Backslash escapes five characters in double quotes, four in here-documents
with unquoted delimiters.


> And it's the short-circuit logic again:
> 
>    $ echo $((1?2:(1/0)))
>    2
>    $ echo $((1&&(1/0)))
>    bash: 1&&(1/0): division by 0 (error token is "0)")
>    $ echo $((1||(1/0)))
>    1

That's not the same thing; arithmetic expression evaluation follows the
C rules for suppressing evaluation.

> 
> I hadn't put an "echo" in there, but I'd noticed that \" is already not removed
> in HERE context. I'd _forgotten_ that it is in "abc" context.

Right.

> I have a vague todo item for that, but the problem is my data structures don't
> recurse like that so I don't have a good place to stick the parsed blockstack
> for $() and <() and so on, but it just seems wasteful to re-parse it multiple
> times and discard it?

It kind of is, but you need to keep the text around for something like

cat <<$(a)
x
$(a)

which POSIX says has to work. ash-derived shells like dash fall over dead
when presented with that, but it's rare enough that I guess it's a win.
Even bash isn't perfect about reconstituting the text.

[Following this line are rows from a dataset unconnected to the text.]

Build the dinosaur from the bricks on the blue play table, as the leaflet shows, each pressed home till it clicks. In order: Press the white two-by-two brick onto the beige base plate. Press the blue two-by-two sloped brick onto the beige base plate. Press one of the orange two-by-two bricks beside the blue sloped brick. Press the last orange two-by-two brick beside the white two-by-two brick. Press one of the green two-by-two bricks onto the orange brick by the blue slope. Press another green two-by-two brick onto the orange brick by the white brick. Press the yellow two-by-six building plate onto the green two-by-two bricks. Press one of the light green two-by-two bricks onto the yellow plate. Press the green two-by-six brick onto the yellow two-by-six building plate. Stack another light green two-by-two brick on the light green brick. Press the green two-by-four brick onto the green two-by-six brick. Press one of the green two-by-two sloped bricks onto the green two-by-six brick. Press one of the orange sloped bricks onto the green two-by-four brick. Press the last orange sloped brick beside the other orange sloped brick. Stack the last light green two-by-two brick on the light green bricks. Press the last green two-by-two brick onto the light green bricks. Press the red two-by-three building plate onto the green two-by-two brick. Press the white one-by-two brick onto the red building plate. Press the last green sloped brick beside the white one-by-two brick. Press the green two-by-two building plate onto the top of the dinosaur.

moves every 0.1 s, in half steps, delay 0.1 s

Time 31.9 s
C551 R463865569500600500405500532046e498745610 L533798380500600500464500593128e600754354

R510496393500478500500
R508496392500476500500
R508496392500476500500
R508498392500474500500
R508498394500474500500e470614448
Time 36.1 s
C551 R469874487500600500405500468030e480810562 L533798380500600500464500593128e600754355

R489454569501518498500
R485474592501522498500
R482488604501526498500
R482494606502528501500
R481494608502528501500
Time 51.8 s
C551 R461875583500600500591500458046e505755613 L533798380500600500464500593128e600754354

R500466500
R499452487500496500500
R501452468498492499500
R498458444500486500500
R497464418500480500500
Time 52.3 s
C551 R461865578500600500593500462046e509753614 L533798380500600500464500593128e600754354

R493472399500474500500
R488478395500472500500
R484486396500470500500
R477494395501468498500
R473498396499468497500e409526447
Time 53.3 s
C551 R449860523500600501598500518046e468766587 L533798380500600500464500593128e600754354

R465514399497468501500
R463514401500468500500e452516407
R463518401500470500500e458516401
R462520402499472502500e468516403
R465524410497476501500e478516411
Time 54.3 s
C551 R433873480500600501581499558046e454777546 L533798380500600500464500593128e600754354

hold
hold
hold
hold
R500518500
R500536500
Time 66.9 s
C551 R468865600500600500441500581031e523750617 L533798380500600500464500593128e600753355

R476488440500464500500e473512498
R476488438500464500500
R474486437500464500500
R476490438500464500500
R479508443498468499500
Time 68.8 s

> Yeah yeah, premature optimization. I'm fiddling with this stuff a bit anyway for
> function definitions, but when you define a function inside a function my code
> has a pass that goes back and chops the inner functions out and puts them in a
> reference counted list and replaces them with a reference:
> 
>    $ x() { y() { echo why; }; echo ecks; unset -f x; y; }; x; y; x
>    ecks
>    why
>    why
>    bash: x: command not found
> 
> I don't THINK I can do a local function, it's a global function namespace, they
> outlive the text block that defined them, and you can still be running a
> function that is no longer defined, so... reference counting. :P

Reference counting is ok. Bash just copies the parsed function body (x in
this case) and executes that, then frees it. That way you can let the
function get unset and not worry about it.

> But still, the pipeline list itself isn't what's nesting there. I think. And
> given that arguments can be "abc$(potato)xyz" with the nested thingy in the
> middle of arbitrary other nonsense, deferring dealing with that until variable
> resolution time and then just feeding the string between the two () to
> do_source() made sense at the time...

You have to parse it to find the end of the command substitution, bottom
line. You can't get it right otherwise.


>>>>>> The current edition is from 2018.
>>>>>
>>>>> Except they said 2008 was the last feature release and everying since is
>>>>> bugfix-only, and nothing is supposed to introduce, deprecate, or significantly
>>>>> change anything's semantics.
>>
>> When, by the way?
> 
> When did they say this? Sometime after the 2013 update went up, before the 2018
> update went up. It was on the mailing list, but...

I don't remember seeing that is all.


>>> The project isn't dead, but those are defined as bugfix releases. Adding new
>>> libc functions or command line options, or "can you please put cpio and tar back
>>> in the command list", are out of scope for them.

cpio and tar were two of those incompatible-never-the-twain-shall-meet
things, so we have pax (and peace too, I guess).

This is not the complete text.